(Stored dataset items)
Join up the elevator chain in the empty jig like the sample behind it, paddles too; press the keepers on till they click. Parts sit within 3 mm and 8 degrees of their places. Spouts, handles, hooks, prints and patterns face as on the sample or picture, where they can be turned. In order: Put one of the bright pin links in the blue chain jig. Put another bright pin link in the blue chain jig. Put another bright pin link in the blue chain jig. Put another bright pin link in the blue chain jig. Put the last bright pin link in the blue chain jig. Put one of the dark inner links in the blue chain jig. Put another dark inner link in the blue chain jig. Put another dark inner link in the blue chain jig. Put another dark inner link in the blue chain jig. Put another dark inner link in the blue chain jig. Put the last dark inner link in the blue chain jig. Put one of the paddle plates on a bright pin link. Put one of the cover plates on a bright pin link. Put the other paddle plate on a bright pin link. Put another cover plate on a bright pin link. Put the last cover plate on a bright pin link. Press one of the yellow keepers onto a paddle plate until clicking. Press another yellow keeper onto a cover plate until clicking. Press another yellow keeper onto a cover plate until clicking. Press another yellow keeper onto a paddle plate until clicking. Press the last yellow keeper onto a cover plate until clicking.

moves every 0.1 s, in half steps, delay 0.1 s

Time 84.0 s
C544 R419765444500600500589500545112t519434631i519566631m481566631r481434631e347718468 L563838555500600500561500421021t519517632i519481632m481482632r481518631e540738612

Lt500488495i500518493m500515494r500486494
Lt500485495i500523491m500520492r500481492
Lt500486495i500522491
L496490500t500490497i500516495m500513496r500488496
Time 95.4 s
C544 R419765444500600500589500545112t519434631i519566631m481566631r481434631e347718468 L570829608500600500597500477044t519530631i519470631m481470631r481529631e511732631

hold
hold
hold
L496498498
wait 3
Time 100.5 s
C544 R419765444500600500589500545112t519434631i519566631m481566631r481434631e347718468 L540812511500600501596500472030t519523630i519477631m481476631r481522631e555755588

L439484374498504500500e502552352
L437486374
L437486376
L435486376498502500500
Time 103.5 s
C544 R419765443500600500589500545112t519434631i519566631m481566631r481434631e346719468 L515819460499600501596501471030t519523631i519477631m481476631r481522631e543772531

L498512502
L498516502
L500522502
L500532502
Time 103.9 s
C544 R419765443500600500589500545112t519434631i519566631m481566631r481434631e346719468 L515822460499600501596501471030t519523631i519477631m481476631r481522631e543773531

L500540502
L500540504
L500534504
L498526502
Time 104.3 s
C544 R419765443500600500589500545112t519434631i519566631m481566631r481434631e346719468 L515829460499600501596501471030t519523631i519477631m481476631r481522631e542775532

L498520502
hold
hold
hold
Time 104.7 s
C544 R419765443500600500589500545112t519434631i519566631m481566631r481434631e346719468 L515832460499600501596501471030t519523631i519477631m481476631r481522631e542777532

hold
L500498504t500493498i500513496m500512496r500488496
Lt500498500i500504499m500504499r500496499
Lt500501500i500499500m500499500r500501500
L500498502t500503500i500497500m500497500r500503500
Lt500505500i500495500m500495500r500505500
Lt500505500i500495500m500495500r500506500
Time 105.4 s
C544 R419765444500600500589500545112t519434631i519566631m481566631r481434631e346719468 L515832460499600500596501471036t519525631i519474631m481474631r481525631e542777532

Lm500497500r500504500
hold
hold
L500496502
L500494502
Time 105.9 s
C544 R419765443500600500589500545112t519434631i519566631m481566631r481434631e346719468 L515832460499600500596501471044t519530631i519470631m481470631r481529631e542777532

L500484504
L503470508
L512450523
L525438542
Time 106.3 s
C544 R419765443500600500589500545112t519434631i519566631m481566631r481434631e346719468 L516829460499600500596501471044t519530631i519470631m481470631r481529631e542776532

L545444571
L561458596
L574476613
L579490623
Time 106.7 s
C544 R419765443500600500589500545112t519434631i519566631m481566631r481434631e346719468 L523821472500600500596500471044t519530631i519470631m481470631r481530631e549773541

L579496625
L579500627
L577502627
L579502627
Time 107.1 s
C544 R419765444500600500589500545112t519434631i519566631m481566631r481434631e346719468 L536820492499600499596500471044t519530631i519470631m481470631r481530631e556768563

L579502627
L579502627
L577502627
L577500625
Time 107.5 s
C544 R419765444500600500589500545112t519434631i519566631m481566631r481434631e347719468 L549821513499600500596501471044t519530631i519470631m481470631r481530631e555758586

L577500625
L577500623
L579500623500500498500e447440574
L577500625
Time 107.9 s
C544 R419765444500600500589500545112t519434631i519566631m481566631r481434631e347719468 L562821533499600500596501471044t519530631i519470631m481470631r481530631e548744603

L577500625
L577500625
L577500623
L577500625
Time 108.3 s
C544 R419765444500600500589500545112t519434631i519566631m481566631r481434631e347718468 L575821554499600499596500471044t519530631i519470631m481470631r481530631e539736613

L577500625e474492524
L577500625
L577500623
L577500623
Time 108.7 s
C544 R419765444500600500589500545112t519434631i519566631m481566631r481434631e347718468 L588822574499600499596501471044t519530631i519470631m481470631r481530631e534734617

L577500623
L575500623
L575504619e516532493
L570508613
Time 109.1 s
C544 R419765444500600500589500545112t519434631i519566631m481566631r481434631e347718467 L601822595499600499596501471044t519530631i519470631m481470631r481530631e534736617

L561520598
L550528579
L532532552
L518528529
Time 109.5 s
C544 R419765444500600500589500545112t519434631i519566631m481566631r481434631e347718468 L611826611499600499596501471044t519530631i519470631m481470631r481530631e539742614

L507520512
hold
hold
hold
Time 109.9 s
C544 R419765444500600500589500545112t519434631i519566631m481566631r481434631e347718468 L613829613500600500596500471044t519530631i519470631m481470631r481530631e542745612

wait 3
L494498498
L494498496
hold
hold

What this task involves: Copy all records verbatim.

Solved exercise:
Join up the elevator chain in the empty jig like the sample behind it, paddles too; press the keepers on till they click. Parts sit within 3 mm and 8 degrees of their places. Spouts, handles, hooks, prints and patterns face as on the sample or picture, where they can be turned. In order: Put one of the bright pin links in the blue chain jig. Put another bright pin link in the blue chain jig. Put another bright pin link in the blue chain jig. Put another bright pin link in the blue chain jig. Put the last bright pin link in the blue chain jig. Put one of the dark inner links in the blue chain jig. Put another dark inner link in the blue chain jig. Put another dark inner link in the blue chain jig. Put another dark inner link in the blue chain jig. Put another dark inner link in the blue chain jig. Put the last dark inner link in the blue chain jig. Put one of the paddle plates on a bright pin link. Put one of the cover plates on a bright pin link. Put the other paddle plate on a bright pin link. Put another cover plate on a bright pin link. Put the last cover plate on a bright pin link. Press one of the yellow keepers onto a paddle plate until clicking. Press another yellow keeper onto a cover plate until clicking. Press another yellow keeper onto a cover plate until clicking. Press another yellow keeper onto a paddle plate until clicking. Press the last yellow keeper onto a cover plate until clicking.

moves every 0.1 s, in half steps, delay 0.1 s

Time 84.0 s
C544 R419765444500600500589500545112t519434631i519566631m481566631r481434631e347718468 L563838555500600500561500421021t519517632i519481632m481482632r481518631e540738612

Lt500488495i500518493m500515494r500486494
Lt500485495i500523491m500520492r500481492
Lt500486495i500522491
L496490500t500490497i500516495m500513496r500488496
Time 95.4 s
C544 R419765444500600500589500545112t519434631i519566631m481566631r481434631e347718468 L570829608500600500597500477044t519530631i519470631m481470631r481529631e511732631

hold
hold
hold
L496498498
wait 3
Time 100.5 s
C544 R419765444500600500589500545112t519434631i519566631m481566631r481434631e347718468 L540812511500600501596500472030t519523630i519477631m481476631r481522631e555755588

L439484374498504500500e502552352
L437486374
L437486376
L435486376498502500500
Time 103.5 s
C544 R419765443500600500589500545112t519434631i519566631m481566631r481434631e346719468 L515819460499600501596501471030t519523631i519477631m481476631r481522631e543772531

L498512502
L498516502
L500522502
L500532502
Time 103.9 s
C544 R419765443500600500589500545112t519434631i519566631m481566631r481434631e346719468 L515822460499600501596501471030t519523631i519477631m481476631r481522631e543773531

L500540502
L500540504
L500534504
L498526502
Time 104.3 s
C544 R419765443500600500589500545112t519434631i519566631m481566631r481434631e346719468 L515829460499600501596501471030t519523631i519477631m481476631r481522631e542775532

L498520502
hold
hold
hold
Time 104.7 s
C544 R419765443500600500589500545112t519434631i519566631m481566631r481434631e346719468 L515832460499600501596501471030t519523631i519477631m481476631r481522631e542777532

hold
L500498504t500493498i500513496m500512496r500488496
Lt500498500i500504499m500504499r500496499
Lt500501500i500499500m500499500r500501500
L500498502t500503500i500497500m500497500r500503500
Lt500505500i500495500m500495500r500505500
Lt500505500i500495500m500495500r500506500
Time 105.4 s
C544 R419765444500600500589500545112t519434631i519566631m481566631r481434631e346719468 L515832460499600500596501471036t519525631i519474631m481474631r481525631e542777532

Lm500497500r500504500
hold
hold
L500496502
L500494502
Time 105.9 s
C544 R419765443500600500589500545112t519434631i519566631m481566631r481434631e346719468 L515832460499600500596501471044t519530631i519470631m481470631r481529631e542777532

L500484504
L503470508
L512450523
L525438542
Time 106.3 s
C544 R419765443500600500589500545112t519434631i519566631m481566631r481434631e346719468 L516829460499600500596501471044t519530631i519470631m481470631r481529631e542776532

L545444571
L561458596
L574476613
L579490623
Time 106.7 s
C544 R419765443500600500589500545112t519434631i519566631m481566631r481434631e346719468 L523821472500600500596500471044t519530631i519470631m481470631r481530631e549773541

L579496625
L579500627
L577502627
L579502627
Time 107.1 s
C544 R419765444500600500589500545112t519434631i519566631m481566631r481434631e346719468 L536820492499600499596500471044t519530631i519470631m481470631r481530631e556768563

L579502627
L579502627
L577502627
L577500625
Time 107.5 s
C544 R419765444500600500589500545112t519434631i519566631m481566631r481434631e347719468 L549821513499600500596501471044t519530631i519470631m481470631r481530631e555758586

L577500625
L577500623
L579500623500500498500e447440574
L577500625
Time 107.9 s
C544 R419765444500600500589500545112t519434631i519566631m481566631r481434631e347719468 L562821533499600500596501471044t519530631i519470631m481470631r481530631e548744603

L577500625
L577500625
L577500623
L577500625
Time 108.3 s
C544 R419765444500600500589500545112t519434631i519566631m481566631r481434631e347718468 L575821554499600499596500471044t519530631i519470631m481470631r481530631e539736613

L577500625e474492524
L577500625
L577500623
L577500623
Time 108.7 s
C544 R419765444500600500589500545112t519434631i519566631m481566631r481434631e347718468 L588822574499600499596501471044t519530631i519470631m481470631r481530631e534734617

L577500623
L575500623
L575504619e516532493
L570508613
Time 109.1 s
C544 R419765444500600500589500545112t519434631i519566631m481566631r481434631e347718467 L601822595499600499596501471044t519530631i519470631m481470631r481530631e534736617

L561520598
L550528579
L532532552
L518528529
Time 109.5 s
C544 R419765444500600500589500545112t519434631i519566631m481566631r481434631e347718468 L611826611499600499596501471044t519530631i519470631m481470631r481530631e539742614

L507520512
hold
hold
hold
Time 109.9 s
C544 R419765444500600500589500545112t519434631i519566631m481566631r481434631e347718468 L613829613500600500596500471044t519530631i519470631m481470631r481530631e542745612

wait 3
L494498498
L494498496
hold
hold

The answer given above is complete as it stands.